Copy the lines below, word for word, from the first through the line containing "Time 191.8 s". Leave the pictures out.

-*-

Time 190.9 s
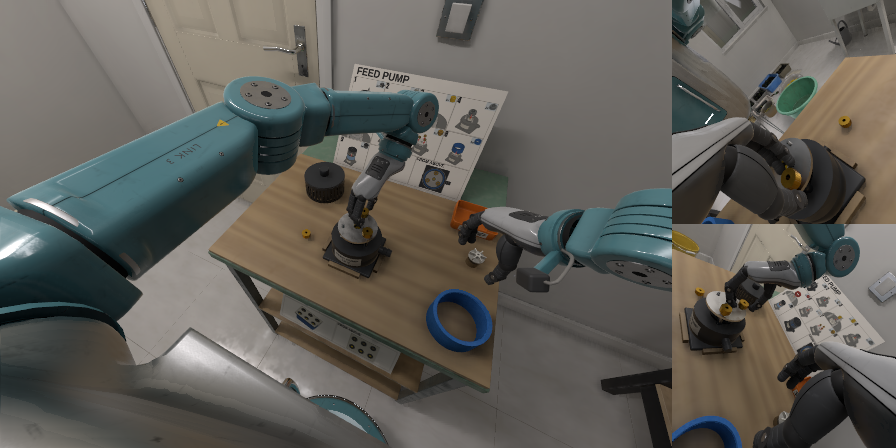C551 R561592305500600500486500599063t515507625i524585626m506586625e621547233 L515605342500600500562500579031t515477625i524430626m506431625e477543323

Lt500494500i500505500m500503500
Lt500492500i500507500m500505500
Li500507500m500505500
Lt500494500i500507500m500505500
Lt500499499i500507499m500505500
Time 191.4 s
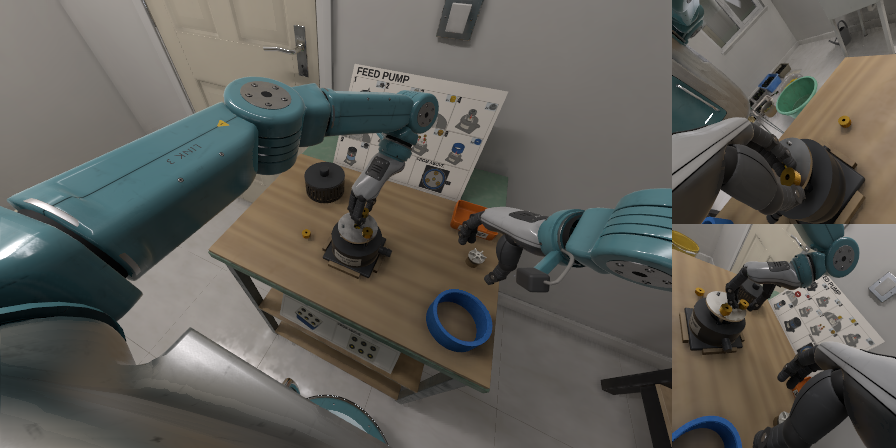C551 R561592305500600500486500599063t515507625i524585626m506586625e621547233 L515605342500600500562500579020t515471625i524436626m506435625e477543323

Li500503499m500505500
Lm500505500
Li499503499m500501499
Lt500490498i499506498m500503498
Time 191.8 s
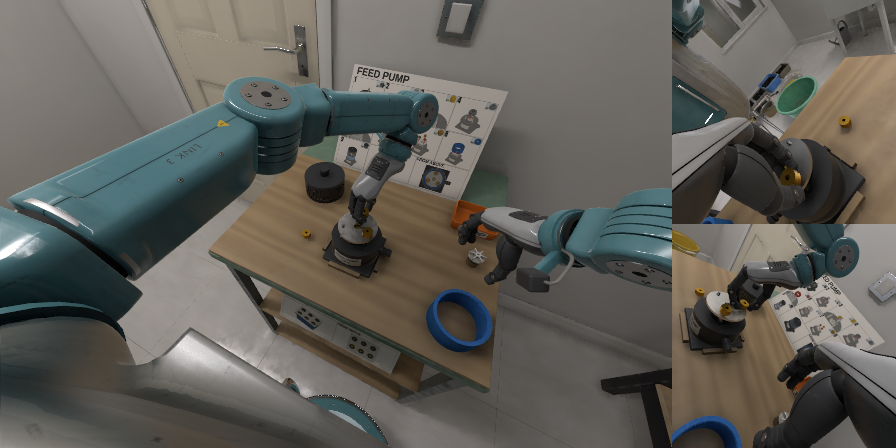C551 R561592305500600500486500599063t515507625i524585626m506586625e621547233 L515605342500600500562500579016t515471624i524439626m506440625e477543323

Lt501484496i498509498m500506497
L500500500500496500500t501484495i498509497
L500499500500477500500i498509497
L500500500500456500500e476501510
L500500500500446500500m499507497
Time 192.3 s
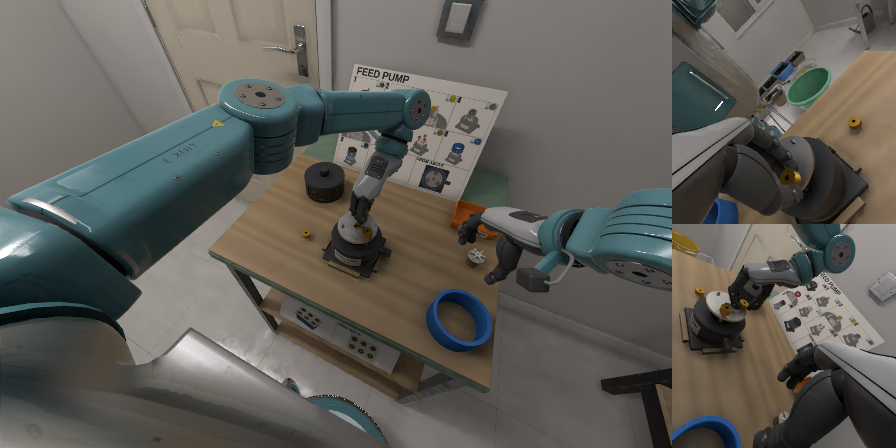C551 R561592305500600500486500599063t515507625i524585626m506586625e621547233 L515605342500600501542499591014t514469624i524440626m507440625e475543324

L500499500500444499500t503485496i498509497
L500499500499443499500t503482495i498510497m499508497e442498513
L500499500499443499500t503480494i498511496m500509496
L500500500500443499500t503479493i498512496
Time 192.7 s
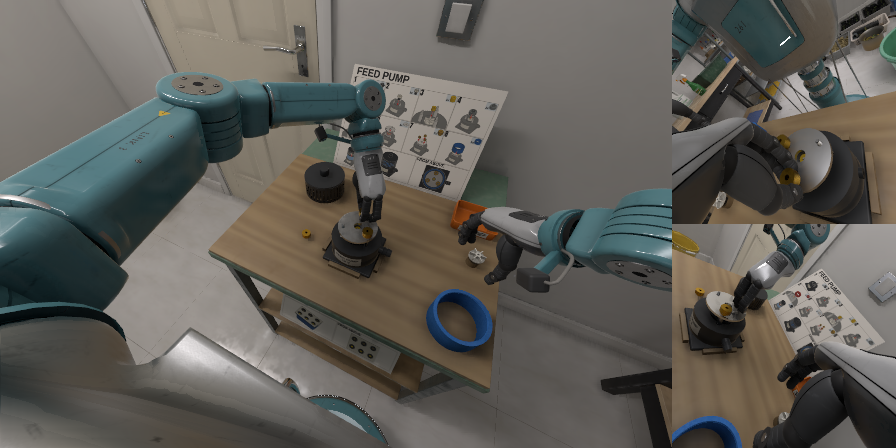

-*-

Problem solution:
Time 190.9 s
C551 R561592305500600500486500599063t515507625i524585626m506586625e621547233 L515605342500600500562500579031t515477625i524430626m506431625e477543323

Lt500494500i500505500m500503500
Lt500492500i500507500m500505500
Li500507500m500505500
Lt500494500i500507500m500505500
Lt500499499i500507499m500505500
Time 191.4 s
C551 R561592305500600500486500599063t515507625i524585626m506586625e621547233 L515605342500600500562500579020t515471625i524436626m506435625e477543323

Li500503499m500505500
Lm500505500
Li499503499m500501499
Lt500490498i499506498m500503498
Time 191.8 s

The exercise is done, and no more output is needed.